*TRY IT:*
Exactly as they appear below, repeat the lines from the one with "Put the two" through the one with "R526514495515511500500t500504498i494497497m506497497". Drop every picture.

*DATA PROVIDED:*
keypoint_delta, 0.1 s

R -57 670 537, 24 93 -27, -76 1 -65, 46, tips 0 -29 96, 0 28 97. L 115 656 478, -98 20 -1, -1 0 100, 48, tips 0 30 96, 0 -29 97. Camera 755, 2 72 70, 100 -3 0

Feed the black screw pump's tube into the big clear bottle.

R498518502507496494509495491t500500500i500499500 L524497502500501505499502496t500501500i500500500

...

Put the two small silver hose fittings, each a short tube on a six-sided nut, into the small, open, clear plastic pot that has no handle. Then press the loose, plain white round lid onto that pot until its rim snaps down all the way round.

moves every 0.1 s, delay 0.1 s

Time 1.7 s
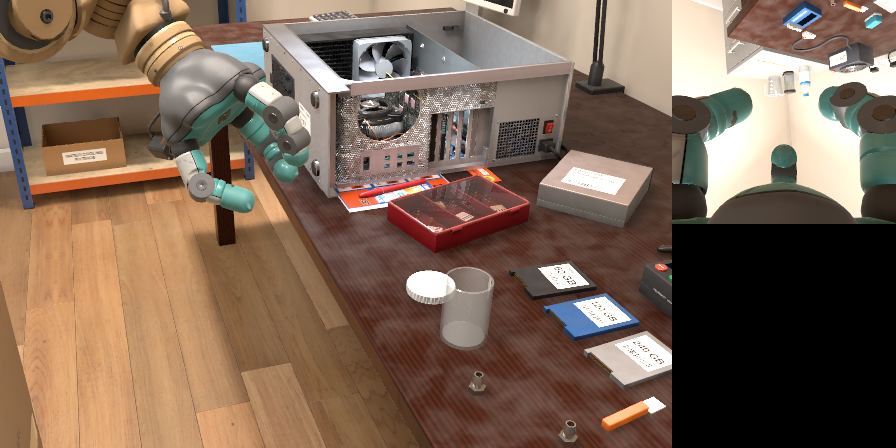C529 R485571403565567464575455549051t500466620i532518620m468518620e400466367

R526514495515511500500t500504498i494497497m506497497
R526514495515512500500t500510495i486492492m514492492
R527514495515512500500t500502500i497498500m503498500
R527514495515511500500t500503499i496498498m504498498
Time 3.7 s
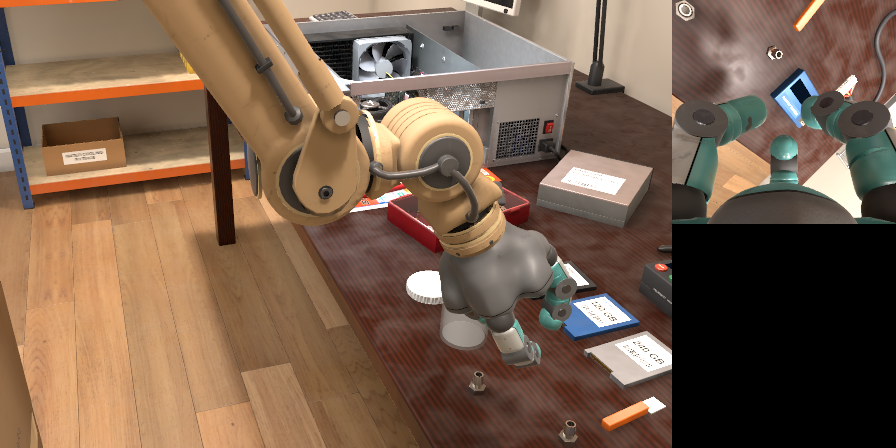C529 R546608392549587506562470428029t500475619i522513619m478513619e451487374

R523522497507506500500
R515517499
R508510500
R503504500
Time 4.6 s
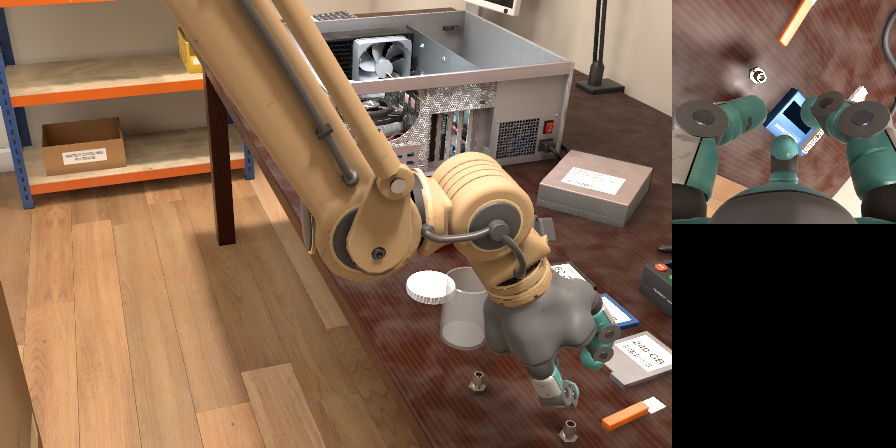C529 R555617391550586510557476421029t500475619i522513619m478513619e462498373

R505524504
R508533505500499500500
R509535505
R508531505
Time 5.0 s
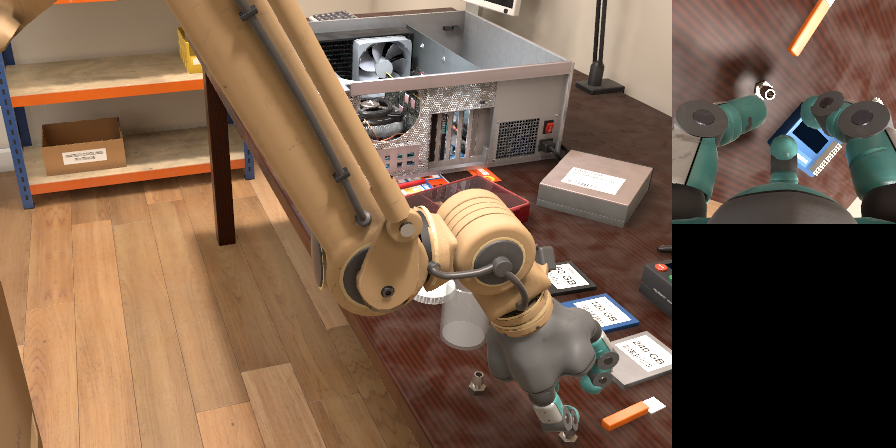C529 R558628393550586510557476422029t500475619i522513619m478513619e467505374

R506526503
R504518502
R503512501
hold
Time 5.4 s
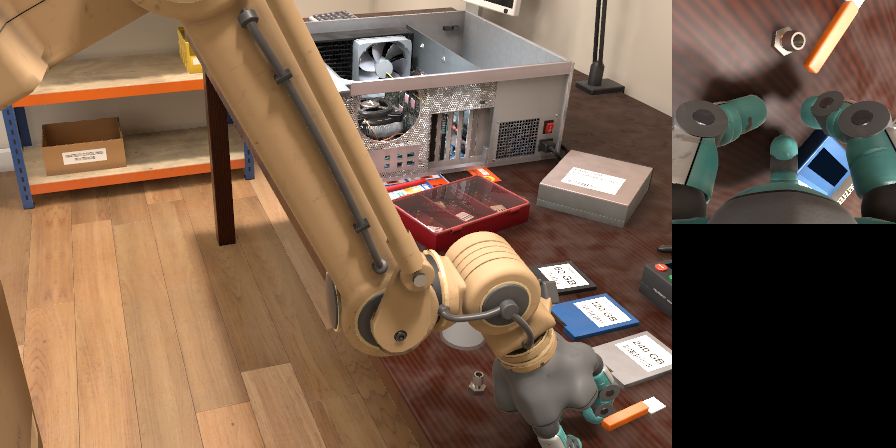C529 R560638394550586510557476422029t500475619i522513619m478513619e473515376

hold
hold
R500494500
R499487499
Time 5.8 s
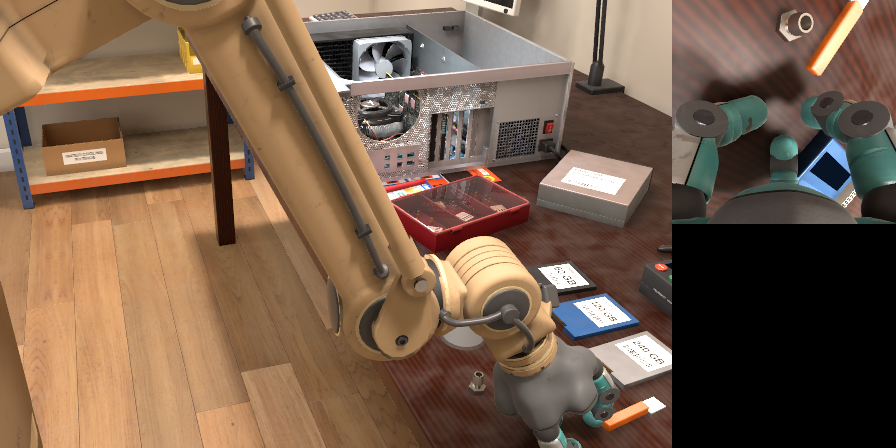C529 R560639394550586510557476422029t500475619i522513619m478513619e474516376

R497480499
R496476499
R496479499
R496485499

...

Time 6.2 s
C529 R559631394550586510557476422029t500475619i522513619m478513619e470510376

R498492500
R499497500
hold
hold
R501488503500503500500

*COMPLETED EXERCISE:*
Put the two small silver hose fittings, each a short tube on a six-sided nut, into the small, open, clear plastic pot that has no handle. Then press the loose, plain white round lid onto that pot until its rim snaps down all the way round.

moves every 0.1 s, delay 0.1 s

Time 1.7 s
C529 R485571403565567464575455549051t500466620i532518620m468518620e400466367

R526514495515511500500t500504498i494497497m506497497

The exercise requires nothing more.